11 Jan, 2013
The cheapest soup to make
Posted by andrea tomkins in: Recipes and Food
This is something I’ve been thinking a lot about lately, mostly because:
a) I like soup.
b) I like to save money.
When I make my own soup I often marvel at how inexpensive it is to pull it off. It doesn’t take a long time, and it’s almost always pretty good tasting too. :)
In your opinion, what’s the CHEAPEST soup recipe out there?
I made a huge pot of turkey stock after Christmas and it was really good. I was using the carcass (I guess you can say that was free) and veggies from the veggie drawer. I’m guesstimating a little, but the broth ingredients probably cost a dollar. How much do two carrots, a fistful of chopped celery and an onions cost? Not much. The soups I made from it later cost a little more perhaps. I’d boil some pasta in the broth and add some chopped carrot, celery, and turkey meat… but still, it was pretty darn cheap. And miles better than the canned stuff.
Tomato soup is also inexpensive to make, and it doesn’t take a lot of fancy ingredients. In the summer, if you’re growing tomatoes yourself, it’s practically free. If you’re using a can of tomatoes, all you need to do is pour them on top of a sauteed onion (how much is a glug of olive oil?), and add some water or broth and a sprinkle of spices.

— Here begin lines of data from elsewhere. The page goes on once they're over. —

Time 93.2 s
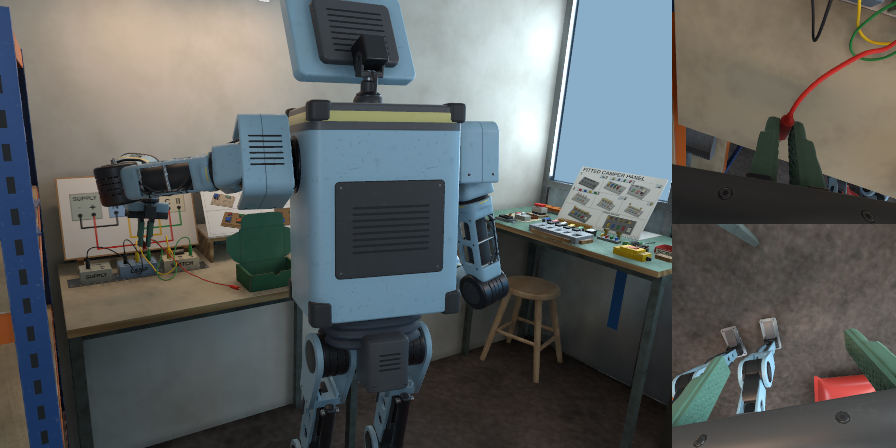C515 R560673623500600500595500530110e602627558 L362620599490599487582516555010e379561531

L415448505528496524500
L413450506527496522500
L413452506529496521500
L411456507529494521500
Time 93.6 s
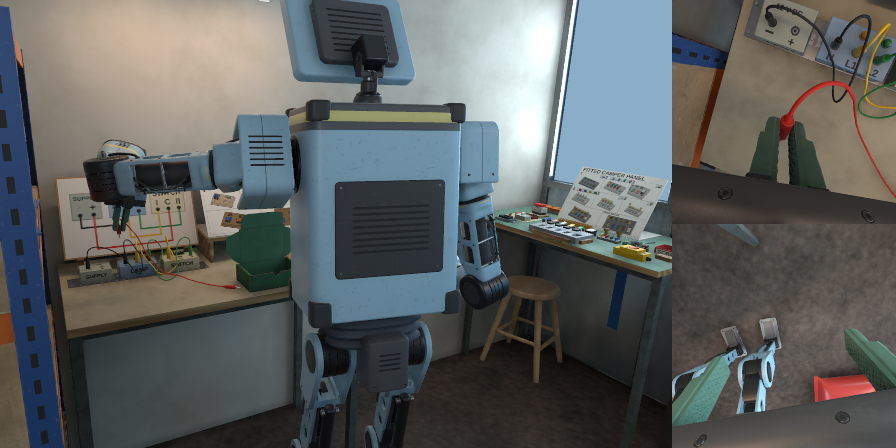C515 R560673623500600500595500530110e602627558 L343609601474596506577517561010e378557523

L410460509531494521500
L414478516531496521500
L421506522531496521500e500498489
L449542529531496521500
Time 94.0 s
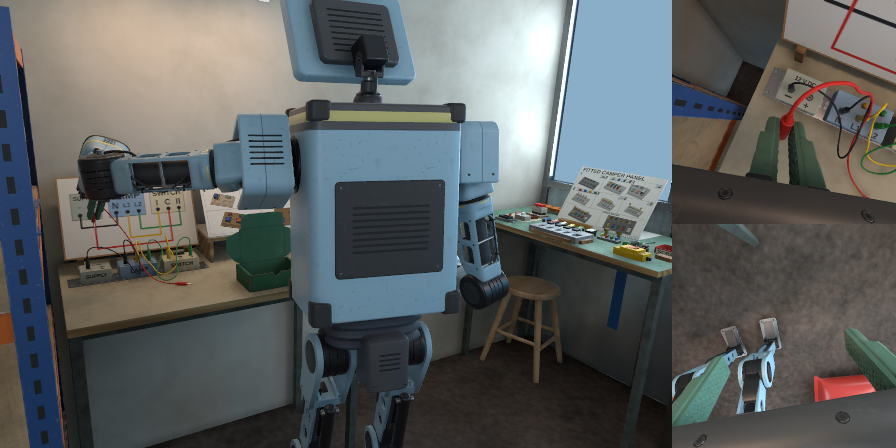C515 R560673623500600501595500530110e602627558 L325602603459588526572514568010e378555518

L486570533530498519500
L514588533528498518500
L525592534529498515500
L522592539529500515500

What about potato soup? I made a batch the other day. I started with these wrinkled old things:
… and ended up with this silky delight:
The thing with potatoes is that you can use them if they’re wrinkled (it just means they’re dried out a bit) and sprouting (cut those off) but as long as they’re not smelly and rotting they are still totally edible. The soup pictured above was made out of a pound of potatoes from a 5lb bag I snagged on sale for $2.99.

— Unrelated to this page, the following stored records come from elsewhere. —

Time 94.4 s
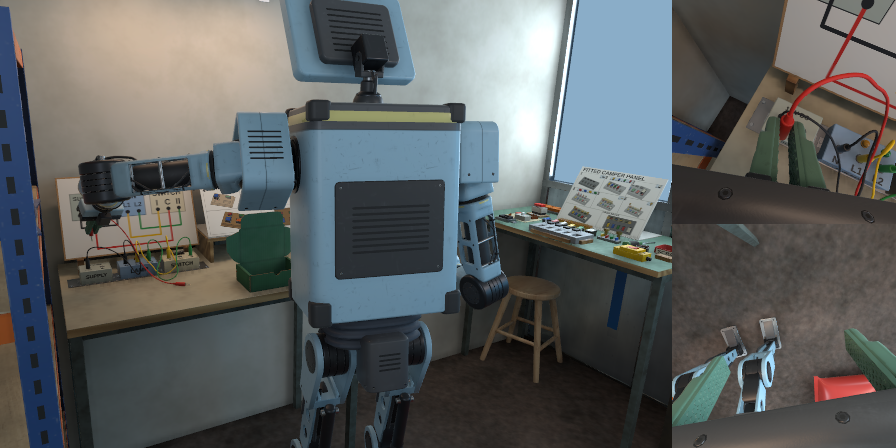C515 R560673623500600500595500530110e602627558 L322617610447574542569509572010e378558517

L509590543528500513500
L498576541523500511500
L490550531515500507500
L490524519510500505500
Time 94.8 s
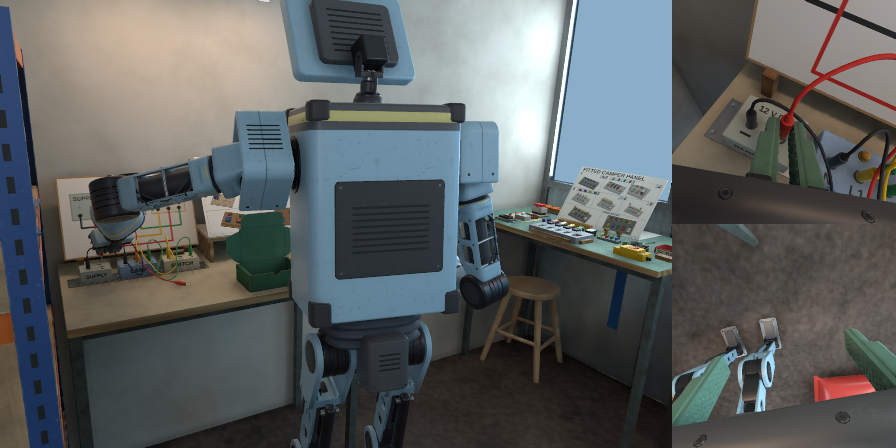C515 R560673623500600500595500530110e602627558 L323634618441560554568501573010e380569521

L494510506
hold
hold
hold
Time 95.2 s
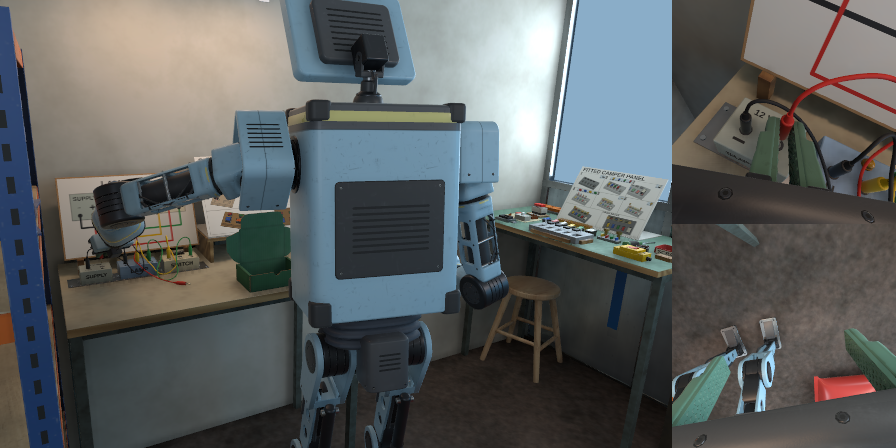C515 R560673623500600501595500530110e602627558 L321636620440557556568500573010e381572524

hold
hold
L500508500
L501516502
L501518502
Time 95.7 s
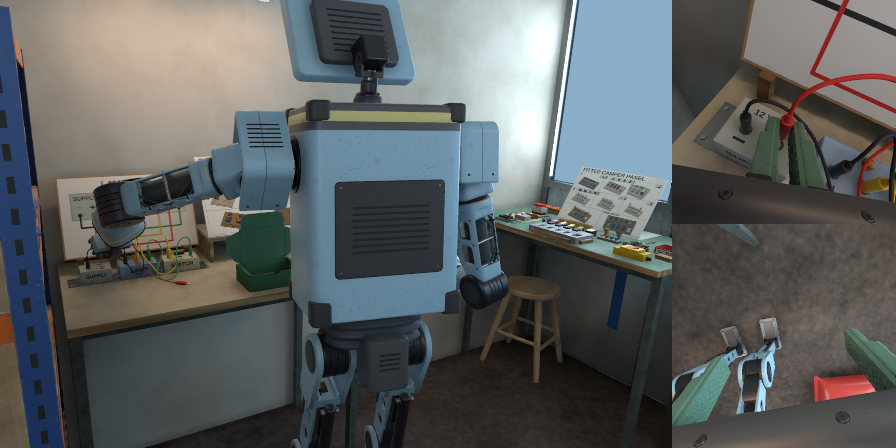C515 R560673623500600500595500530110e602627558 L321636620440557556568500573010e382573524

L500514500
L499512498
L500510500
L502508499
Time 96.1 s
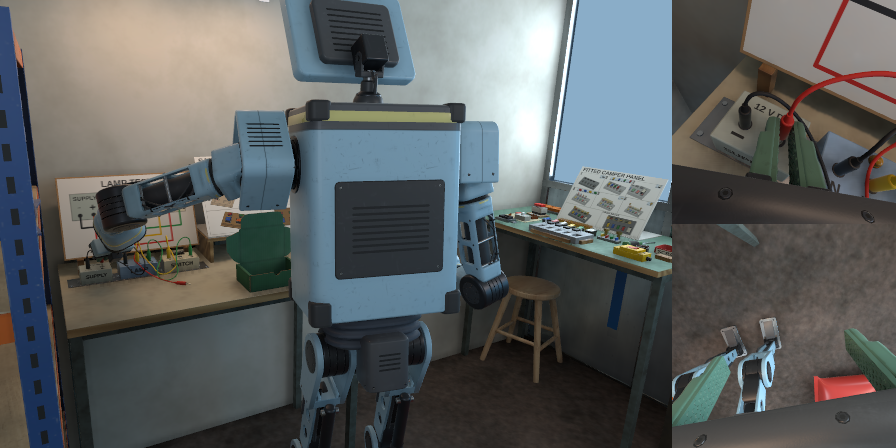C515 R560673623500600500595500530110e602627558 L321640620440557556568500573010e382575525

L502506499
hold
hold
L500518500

I used this recipe but made a tactical error and put it in the food processor for a smidge too long (it turns very glutinous if you do that) so I ended up thinning it with a bit of that turkey stock I’d saved. It turned out pretty good. It tasted like liquid mashed potatoes, but still, it was pretty good.
Anyway, yes … I have definitely had soup on the brain lately. I posed my question to the Fishbowl FB page and I got a lot of great ideas here.
Kaitlin Wainwright threw her vote behind miso soup with tofu, scallions, and wakame (dried seaweed). And tomato.
Vivian Cheng from Blend Creations wrote: “I’d say it depends on what you have on hand, and the season. We save bones and other odd bits from roasts to make stock, so it’s no ‘extra’ cost. Root vegetables and fridge-clearing-less-than-pretty veggies go in the pot too. My soups tend to be a little different every time.” She also added: “Nutritionally, there are a lot of minerals from homemade stock (aka bone broth). The bones contain all the macrominerals and trace minerals that most people tend not to get enough of in their diet. Add to that, the proteins and gelatin are great for joints, skin and reduce inflammation. Adding a splash of vinegar (or other acid) will help draw the minerals out. (More info about the nutritional benefits of broth here)
Nicki McIlree posted a link to her grandma’s potato soup recipe, and I’m definitely adding it to my list. Yum!
Louise Gleeson wrote: “Whenever i have some wilty celery and some carrots, i head to the pantry and grab some lentils and canned tomatoes. this is a HUGE favourite. we make it several times/month. Lentil Tomato Soup.” There’s a picture of it over on this post.
Larry Woo shared a link with some great looking recipes for chilled summer soups. Including a roasted red pepper soup… yum!
Alan Viau posted a link to his favourite winter soup recipe, a gluten-free seafood chowder.
Sherry Osbourne likes Gordon Ramsey’s Broccoli Soup. “All you need to do is throw some broccoli into a pot with some salted water. Boil it for just a few minutes until it’s just started to soften. Spoon the broccoli into a blender and then fill it up about halfway with the water you cooked it in and blend until smooth. You can throw some black pepper on top when it’s done. It’s good just like that but if you happen to have some cheese (I like a few pieces of cheddar) you can put that in the bowl too and then pour the soup on top of it. So delicious. It costs very little to make, especially if you don’t do the cheese. Bonus, super healthy!”
What’s your cheapest soup recipe? I’d love to hear about it!